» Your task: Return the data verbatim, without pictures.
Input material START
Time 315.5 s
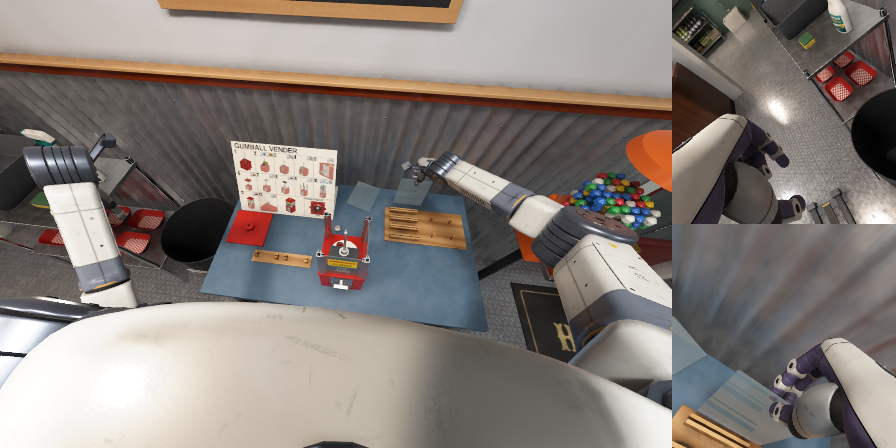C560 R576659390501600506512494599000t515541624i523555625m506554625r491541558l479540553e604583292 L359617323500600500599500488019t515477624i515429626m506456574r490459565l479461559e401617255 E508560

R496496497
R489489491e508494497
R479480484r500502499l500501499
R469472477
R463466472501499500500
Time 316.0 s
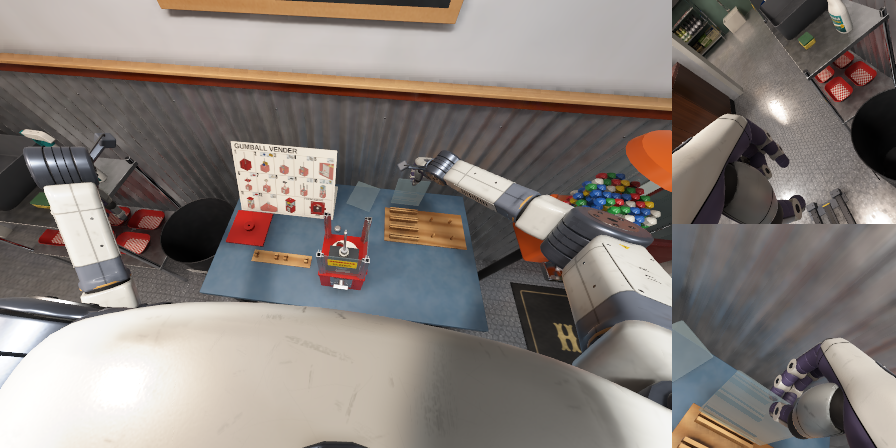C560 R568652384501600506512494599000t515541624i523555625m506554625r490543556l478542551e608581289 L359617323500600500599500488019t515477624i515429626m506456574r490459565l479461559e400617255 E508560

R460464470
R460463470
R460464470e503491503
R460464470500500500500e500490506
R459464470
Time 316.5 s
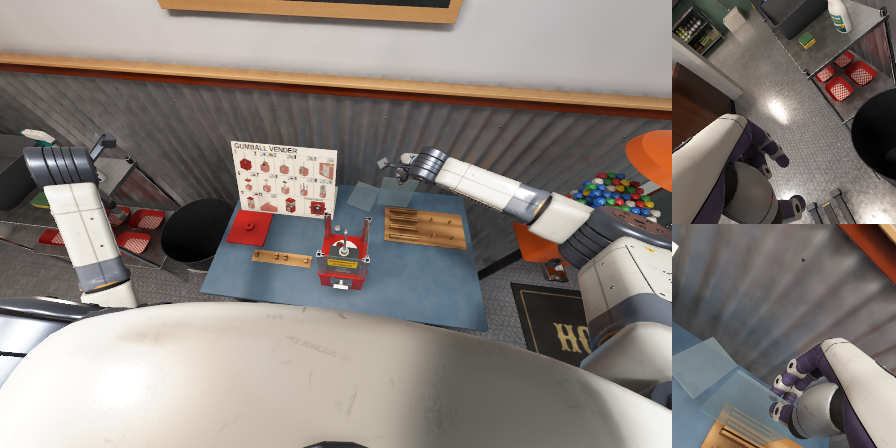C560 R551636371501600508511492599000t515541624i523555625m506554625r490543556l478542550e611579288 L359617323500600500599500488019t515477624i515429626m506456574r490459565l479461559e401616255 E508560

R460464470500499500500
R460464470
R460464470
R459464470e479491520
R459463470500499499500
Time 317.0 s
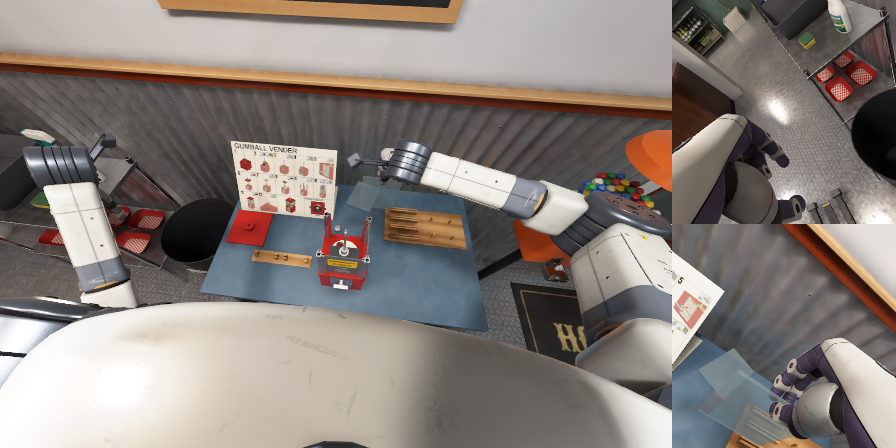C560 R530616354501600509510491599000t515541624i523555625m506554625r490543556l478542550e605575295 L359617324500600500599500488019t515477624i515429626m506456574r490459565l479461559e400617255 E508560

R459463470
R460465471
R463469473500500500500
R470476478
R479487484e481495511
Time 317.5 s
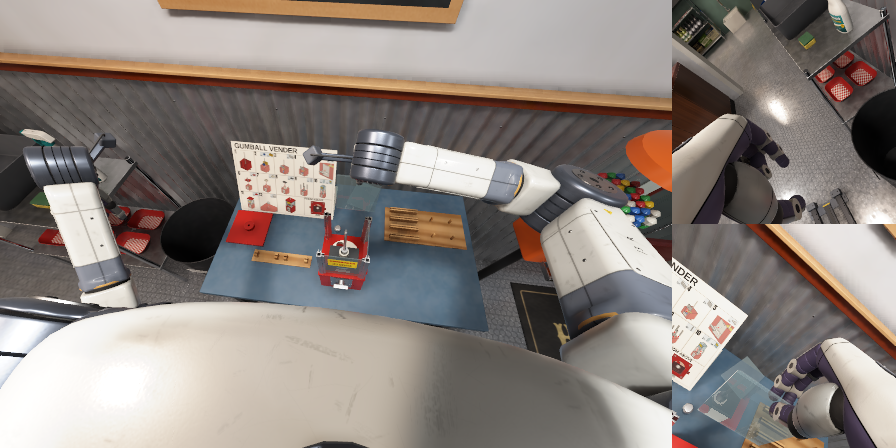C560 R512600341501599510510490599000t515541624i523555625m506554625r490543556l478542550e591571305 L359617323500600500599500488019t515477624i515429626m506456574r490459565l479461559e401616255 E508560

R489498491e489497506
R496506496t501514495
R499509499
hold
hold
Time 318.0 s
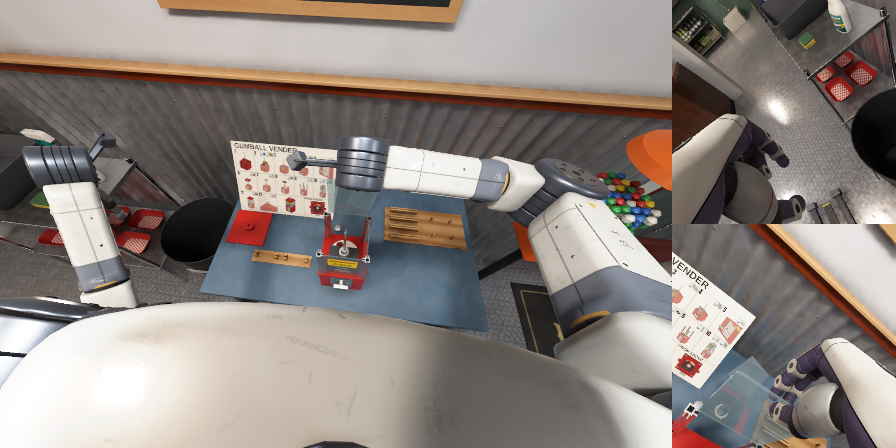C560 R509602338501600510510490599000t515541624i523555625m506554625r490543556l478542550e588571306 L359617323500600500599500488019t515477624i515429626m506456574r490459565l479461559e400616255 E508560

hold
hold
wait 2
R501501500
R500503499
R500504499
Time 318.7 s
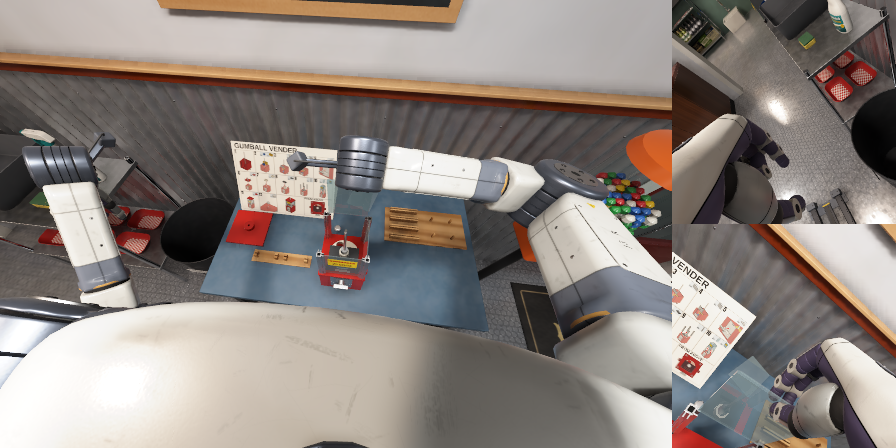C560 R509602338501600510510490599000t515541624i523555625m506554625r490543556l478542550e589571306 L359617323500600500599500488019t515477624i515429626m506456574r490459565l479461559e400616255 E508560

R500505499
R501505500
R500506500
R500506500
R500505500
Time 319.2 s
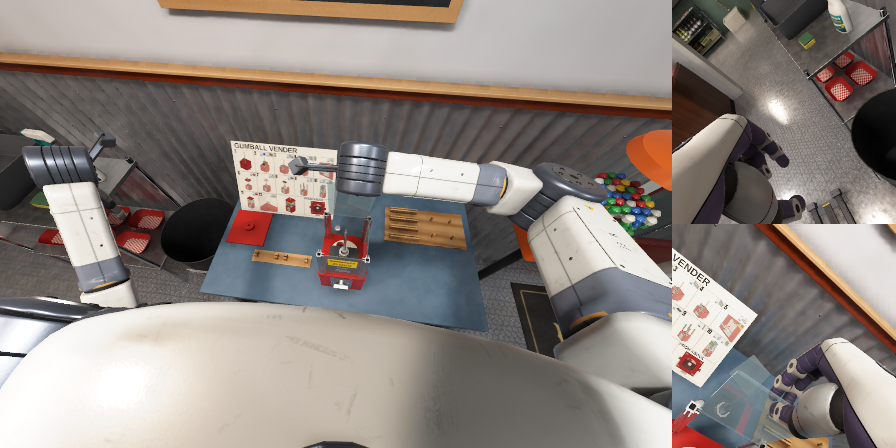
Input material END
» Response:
Time 315.5 s
C560 R576659390501600506512494599000t515541624i523555625m506554625r491541558l479540553e604583292 L359617323500600500599500488019t515477624i515429626m506456574r490459565l479461559e401617255 E508560

R496496497
R489489491e508494497
R479480484r500502499l500501499
R469472477
R463466472501499500500
Time 316.0 s
C560 R568652384501600506512494599000t515541624i523555625m506554625r490543556l478542551e608581289 L359617323500600500599500488019t515477624i515429626m506456574r490459565l479461559e400617255 E508560

R460464470
R460463470
R460464470e503491503
R460464470500500500500e500490506
R459464470
Time 316.5 s
C560 R551636371501600508511492599000t515541624i523555625m506554625r490543556l478542550e611579288 L359617323500600500599500488019t515477624i515429626m506456574r490459565l479461559e401616255 E508560

R460464470500499500500
R460464470
R460464470
R459464470e479491520
R459463470500499499500
Time 317.0 s
C560 R530616354501600509510491599000t515541624i523555625m506554625r490543556l478542550e605575295 L359617324500600500599500488019t515477624i515429626m506456574r490459565l479461559e400617255 E508560

R459463470
R460465471
R463469473500500500500
R470476478
R479487484e481495511
Time 317.5 s
C560 R512600341501599510510490599000t515541624i523555625m506554625r490543556l478542550e591571305 L359617323500600500599500488019t515477624i515429626m506456574r490459565l479461559e401616255 E508560

R489498491e489497506
R496506496t501514495
R499509499
hold
hold
Time 318.0 s
C560 R509602338501600510510490599000t515541624i523555625m506554625r490543556l478542550e588571306 L359617323500600500599500488019t515477624i515429626m506456574r490459565l479461559e400616255 E508560

hold
hold
wait 2
R501501500
R500503499
R500504499
Time 318.7 s
C560 R509602338501600510510490599000t515541624i523555625m506554625r490543556l478542550e589571306 L359617323500600500599500488019t515477624i515429626m506456574r490459565l479461559e400616255 E508560

R500505499
R501505500
R500506500
R500506500
R500505500
Time 319.2 s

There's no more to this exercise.